U.S. House panel will be voting next month as TikTok faced possible ban

0
121

The House Foreign Affairs Committee plans to hold a vote next month on a bill aimed at blocking the use of China’s popular social media app TikTok in the United States, the committee confirmed on Friday.

The measure, planned by the panel’s chair Representative Michael McCaul, a Republican, would aim to give the White House the legal tools to ban TikTok over U.S. national security concerns.

“The concern is that this app gives the Chinese government a back door into our phones,” McCaul told Bloomberg News, which reported the vote timing earlier.

In 2020, then-President Donald Trump attempted to block new users from downloading TikTok and ban other transactions that would have effectively blocked the app’s use in the United States, but lost a series of court battles over the measure.

The Biden administration in June 2021 formally abandoned that effort.
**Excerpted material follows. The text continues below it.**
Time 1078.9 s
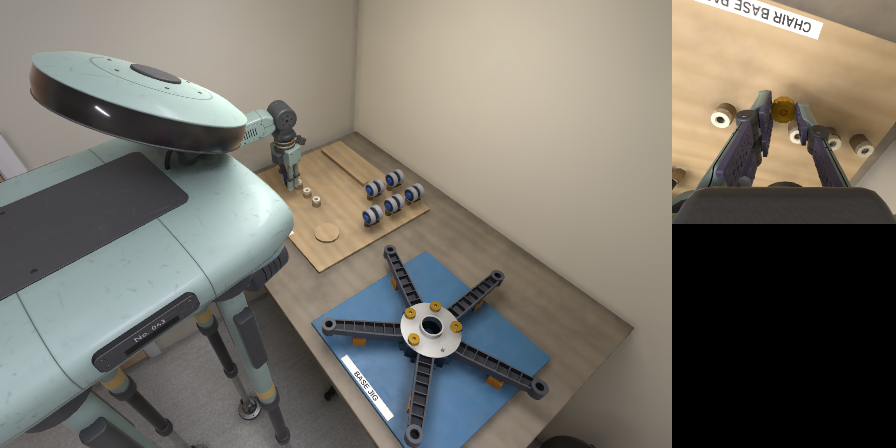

Then in December, Republican Senator Marco Rubio unveiled bipartisan legislation to ban TikTok, which would also block all transactions from any social media company in or under the influence of China and Russia.

But a ban of the short video app, which is owned by ByteDance and is popular among teens, would face significant hurdles in Congress to pass, and would need 60 votes in the Senate.

For three years, TikTok – which has more than 100 million U.S. users – has been seeking to assure Washington that the personal data of U.S. citizens cannot be accessed and its content cannot be manipulated by China’s Communist Party or anyone else under Beijing’s influence.

TikTok said Friday “calls for total bans of TikTok take a piecemeal approach to national security and a piecemeal approach to broad industry issues like data security, privacy, and online harms.”